Mais, quatre ans plus tard, les éleveurs de porcs bio subissent une crise inédite et se sentent abandonnés. Faute de contrôles suffisants, la loi EGalim n’est pas appliquée. Pour la première fois, les ventes de viande bio baissent, de 13 % en 2022. Et l’Etat se déjuge, affirmant que si les éleveurs n’arrivent pas à vendre tous leurs porcs bio, c’est qu’ils en produisent trop.
« Stress, angoisse »
Le réalisateur Eric Guéret connaît bien le sujet, qui agite actuellement le Salon de l’agriculture, à Paris jusqu’au 2 mars. Aussi, pour dénoncer cet abandon, il a filmé Olivier Tanguy dans la durée, au gré de ses activités quotidiennes. Comme lorsqu’il revient de la banque, où « ils sont sympas, ils ont gelé le prêt un an ». Mais Didier (Dédé), l’unique employé, n’est pas dupe. « Les banques lui ont donné un an. Et un an c’est court. (…) S’il lâche, il perd tout. » Lui aussi s’est converti au bio, parce que « les cochons, c’est pas parce qu’on les mange qu’on doit pas les respecter ».
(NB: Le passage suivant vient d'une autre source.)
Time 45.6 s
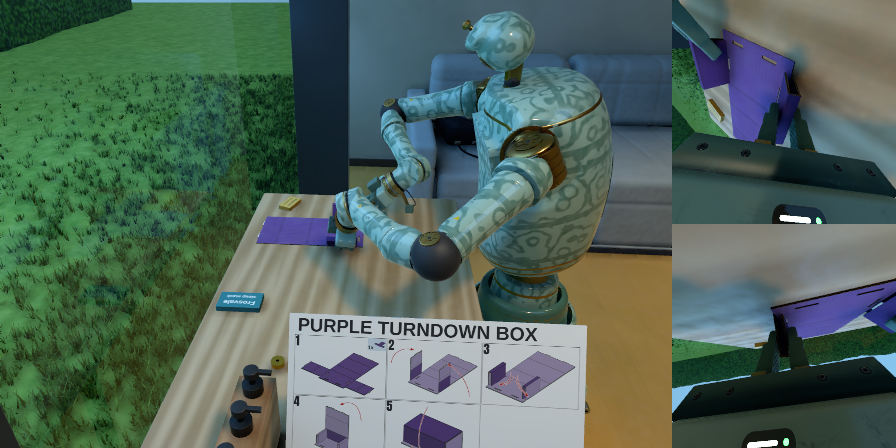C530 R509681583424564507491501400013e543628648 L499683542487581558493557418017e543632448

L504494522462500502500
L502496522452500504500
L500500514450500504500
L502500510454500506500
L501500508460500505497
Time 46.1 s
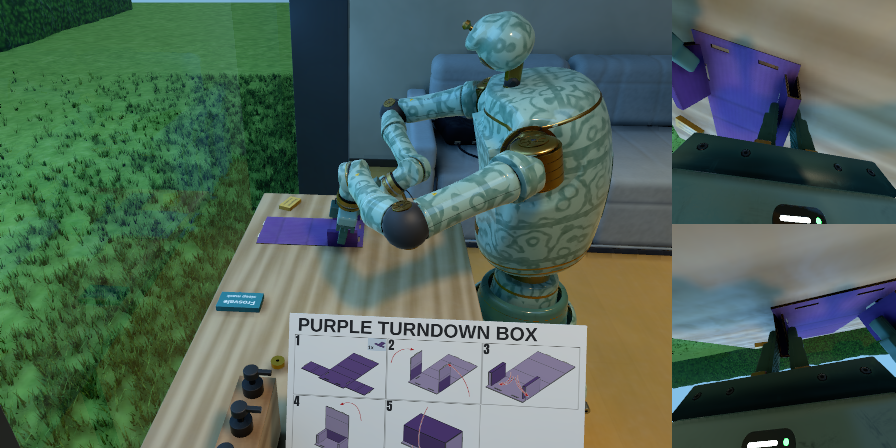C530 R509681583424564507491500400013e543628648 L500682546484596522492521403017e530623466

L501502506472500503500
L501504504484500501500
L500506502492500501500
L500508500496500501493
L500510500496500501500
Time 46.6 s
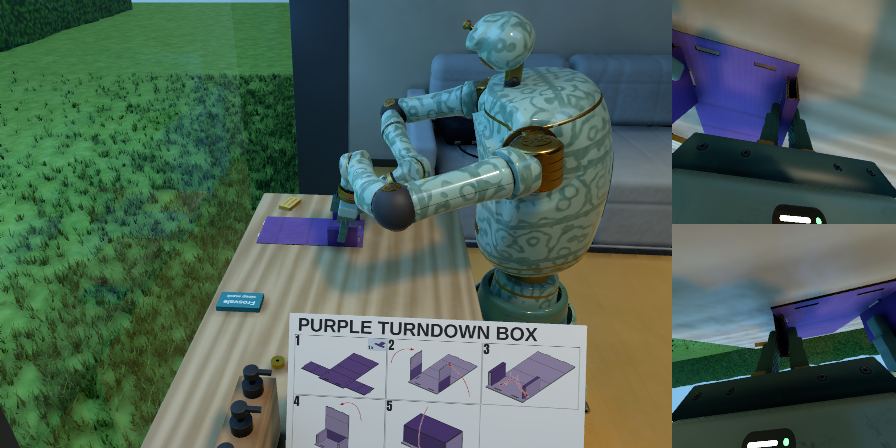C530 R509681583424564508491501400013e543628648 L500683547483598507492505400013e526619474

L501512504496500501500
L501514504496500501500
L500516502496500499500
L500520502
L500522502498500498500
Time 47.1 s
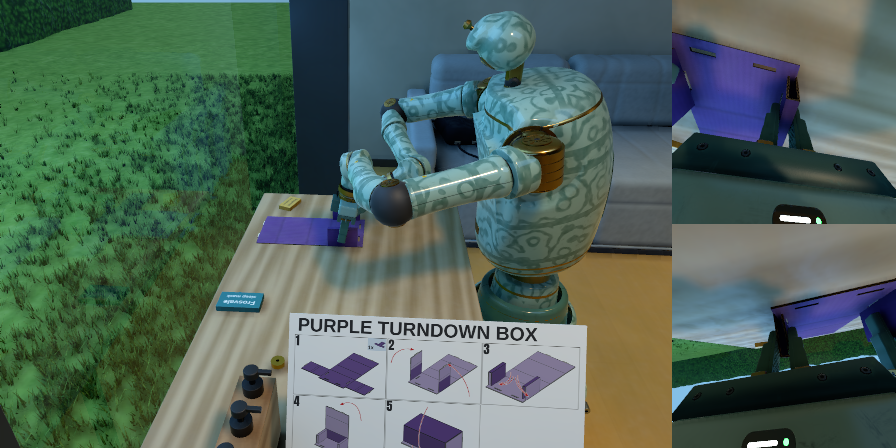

Le téléspectateur fait ensuite la connaissance de Thierry, l’ancien propriétaire, d’Emmanuelle, l’épouse d’Eric Guéret, de Fabrice, un autre paysan bio parti manifester. « Les animaux sont propres, c’est du beau cochon, ça fait plaisir », se satisfait un matin un technicien venu inspecter l’élevage.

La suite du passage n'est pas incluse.